In a “reality check” memo, spokesman Sean Spicer says such talk “rooted in neither facts nor precedent,” specifically targeting four myths as the party sees it.

Spicer starts with the notion that a long primary hurts the party, a point he says is easily dismissed if one looks just four years ago at the Democratic clash of the titans between Hillary Clinton and Barack Obama.

“Until the very end, Clinton and Obama were haggling over Superdelegates, waging searing attacks, and griping over DNC rules and bylaws as they scrambled for every last vote,” he writes. “The fights got personal, and the internecine battle was waged publicly in debate after debate and in the endless news coverage.”

But ultimately Obama won the White House, and the party added seats in the House and Senate.

The companion myth is that a short primary process helps the party. And again, he points to 2008, noting that by early March John McCain had locked up his party’s nomination. And four years earlier, the same was true for John Kerry as Democrats sought to unseat an incumbent. And yet George W. Bush ended up winning more states that year than he did in 2000.

The next myth is a sensitive one to the party headquarters: that rules changes adopted at the 2008 convention caused issues with the current calendar. To dispel it, he points to California, which chose to move its primary from February to June not because of party rules, but state finances.

Finally, Spicer disputes talk of a GOP electorate increasingly dispirited by the intense GOP fight. As evidence, he points to a new Gallup poll that showed Republicans were more enthusiastic about the 2012 election than Democrats, by a margin of 53-45%.

“We’ve only been at this for two months, and 172 out of 2286 delegates have been awarded. In a few more months, the primary will seem like a distant memory,” Spicer concludes. “Ultimately, one of the four current candidates will be the Republican nominee. Our party will then unite 100% around him. The momentum and enthusiasm of the primaries will carry us forward toward victory in November and on to the White House.”

Spicer’s memo reflects the concerns other senior party figures have raised about the GOP fight -- including McCain himself.

On the “Tonight Show” this week, says the expensive fight -- fueled by “super PAC” money, has hurt the candidates with independent voters, all to Obama’s benefit.

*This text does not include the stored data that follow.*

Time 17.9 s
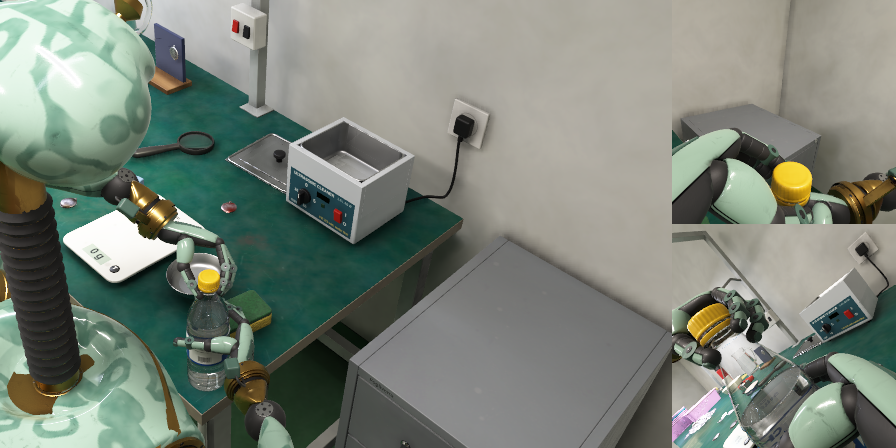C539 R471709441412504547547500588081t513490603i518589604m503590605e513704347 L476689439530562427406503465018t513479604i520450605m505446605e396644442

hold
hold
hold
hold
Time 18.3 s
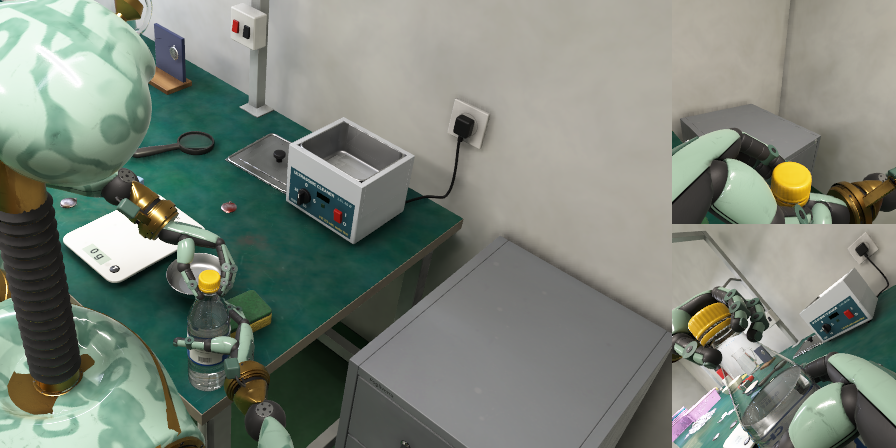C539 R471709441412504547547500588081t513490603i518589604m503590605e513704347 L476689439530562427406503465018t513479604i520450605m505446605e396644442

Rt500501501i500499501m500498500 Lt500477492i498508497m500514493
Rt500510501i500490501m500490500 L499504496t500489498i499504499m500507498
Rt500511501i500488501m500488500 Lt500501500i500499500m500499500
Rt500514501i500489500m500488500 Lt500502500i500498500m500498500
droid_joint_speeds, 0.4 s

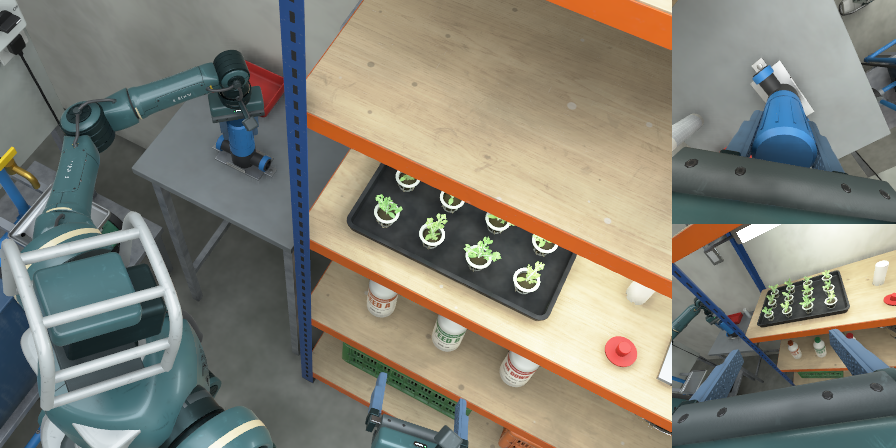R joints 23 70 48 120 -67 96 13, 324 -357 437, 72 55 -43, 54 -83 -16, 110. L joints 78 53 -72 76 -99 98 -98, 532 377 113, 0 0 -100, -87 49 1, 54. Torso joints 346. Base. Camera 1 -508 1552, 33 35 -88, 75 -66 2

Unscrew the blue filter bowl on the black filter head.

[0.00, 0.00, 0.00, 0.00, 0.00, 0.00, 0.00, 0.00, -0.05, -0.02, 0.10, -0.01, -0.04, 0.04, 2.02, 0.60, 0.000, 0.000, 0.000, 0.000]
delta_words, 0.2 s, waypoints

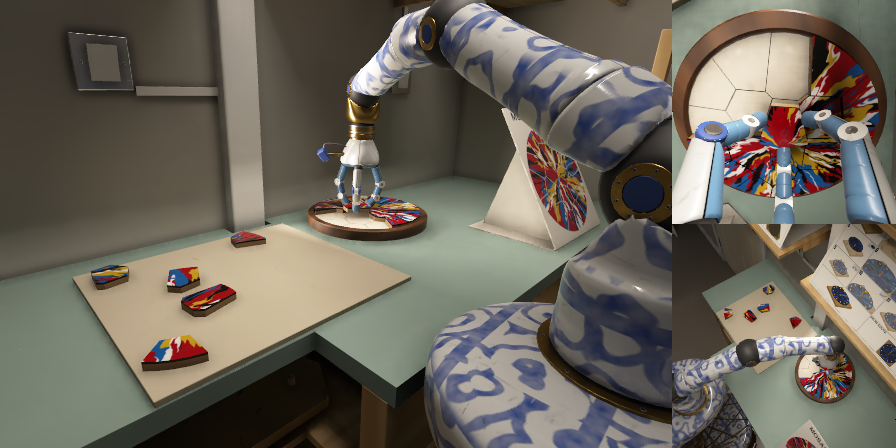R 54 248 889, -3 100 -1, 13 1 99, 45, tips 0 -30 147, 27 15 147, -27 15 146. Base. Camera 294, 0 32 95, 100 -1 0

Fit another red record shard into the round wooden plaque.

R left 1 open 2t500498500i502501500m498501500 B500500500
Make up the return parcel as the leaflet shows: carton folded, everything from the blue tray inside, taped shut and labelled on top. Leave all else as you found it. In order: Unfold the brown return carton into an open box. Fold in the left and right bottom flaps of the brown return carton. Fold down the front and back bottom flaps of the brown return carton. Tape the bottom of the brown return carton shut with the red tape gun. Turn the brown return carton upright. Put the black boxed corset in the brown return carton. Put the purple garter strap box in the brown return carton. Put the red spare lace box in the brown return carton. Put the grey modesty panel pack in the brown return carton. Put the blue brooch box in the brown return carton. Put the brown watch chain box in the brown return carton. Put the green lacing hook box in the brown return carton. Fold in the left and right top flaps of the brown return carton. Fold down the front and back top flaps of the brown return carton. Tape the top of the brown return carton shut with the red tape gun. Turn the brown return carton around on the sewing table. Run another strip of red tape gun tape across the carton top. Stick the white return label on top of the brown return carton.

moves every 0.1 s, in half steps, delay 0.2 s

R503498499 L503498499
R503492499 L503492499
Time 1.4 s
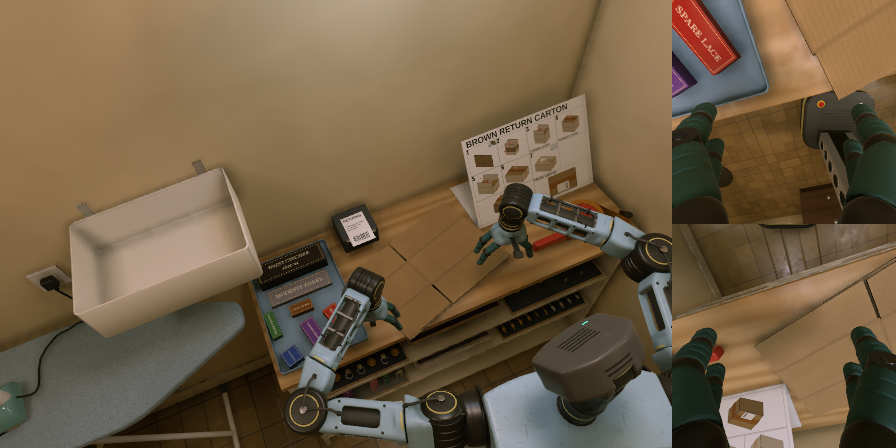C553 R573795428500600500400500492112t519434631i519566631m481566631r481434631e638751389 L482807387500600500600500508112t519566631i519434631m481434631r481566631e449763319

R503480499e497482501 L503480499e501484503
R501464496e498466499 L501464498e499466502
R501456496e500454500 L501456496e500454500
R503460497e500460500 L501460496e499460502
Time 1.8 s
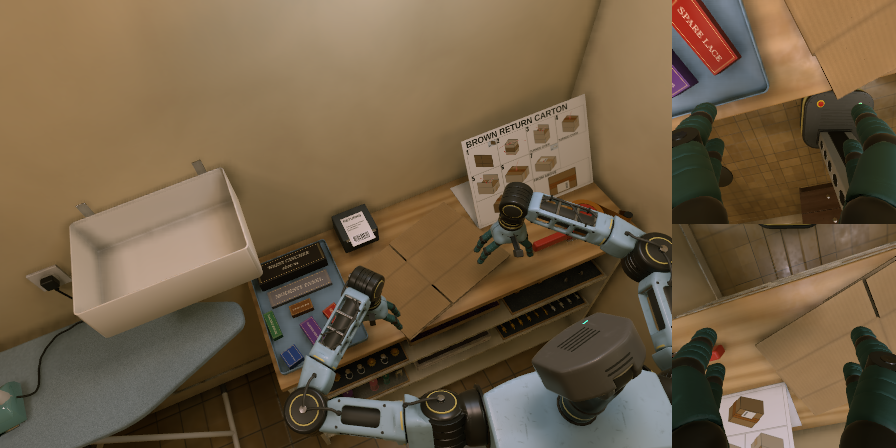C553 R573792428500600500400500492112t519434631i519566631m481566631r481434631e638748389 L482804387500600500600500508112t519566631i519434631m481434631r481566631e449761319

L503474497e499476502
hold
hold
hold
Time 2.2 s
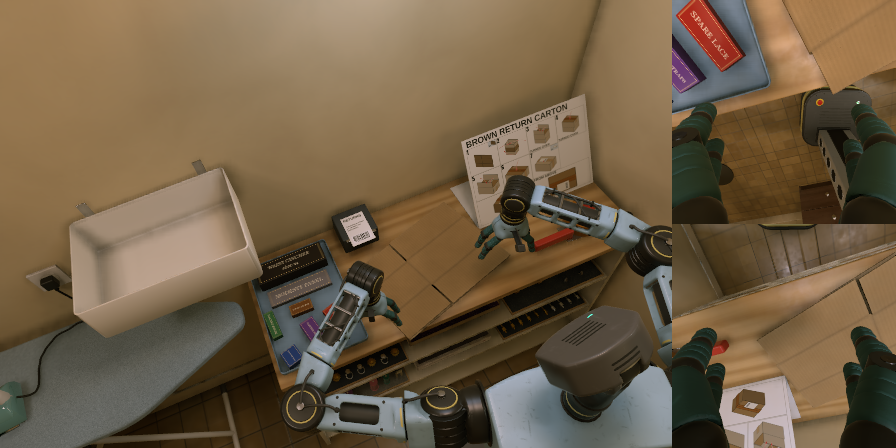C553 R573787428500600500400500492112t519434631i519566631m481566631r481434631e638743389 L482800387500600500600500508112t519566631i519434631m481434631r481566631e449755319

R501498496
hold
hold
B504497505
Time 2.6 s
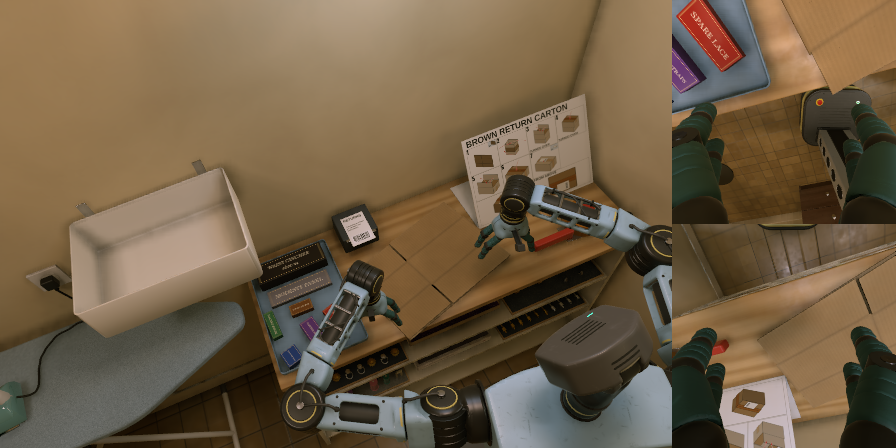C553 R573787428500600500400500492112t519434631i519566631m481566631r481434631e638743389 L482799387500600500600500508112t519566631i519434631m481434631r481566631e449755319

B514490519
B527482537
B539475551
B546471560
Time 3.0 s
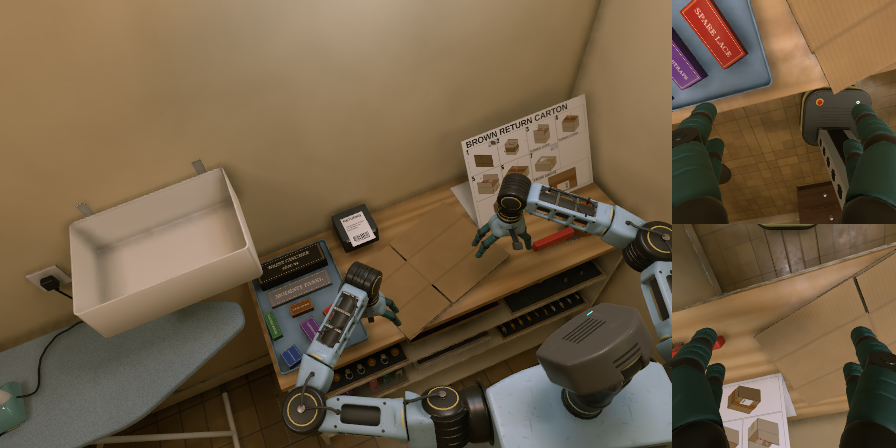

At the National Governors Association meeting, Maine Gov. Paul LePage said the candidates will be so damaged by the end of the process the party may want to consider putting forth a new face at the convention in August.

Jeb Bush, one of the “white knight” possibilities some in the party would like to turn to, also expressed regret about the tenor of the debates.

“It’s a little troubling sometimes when people are appealing to people’s fears and emotion rather than trying to get them to look over the horizon for a broader perspective,” he said in Dallas recently, according to reports.

The primary won’t end anytime soon. According to the RNC’s most recent tally, Mitt Romney leads the field with 118 delegates, followed by Newt Gingrich with 29, Rick Santorum with 17, and Ron Paul with 8. Another 211 delegates remain unbound, mainly from earlier caucuses.

Today, Washington state holds its own non-binding caucuses. More than 400 delegates are at stake on Super Tuesday in primaries and caucuses in 10 states.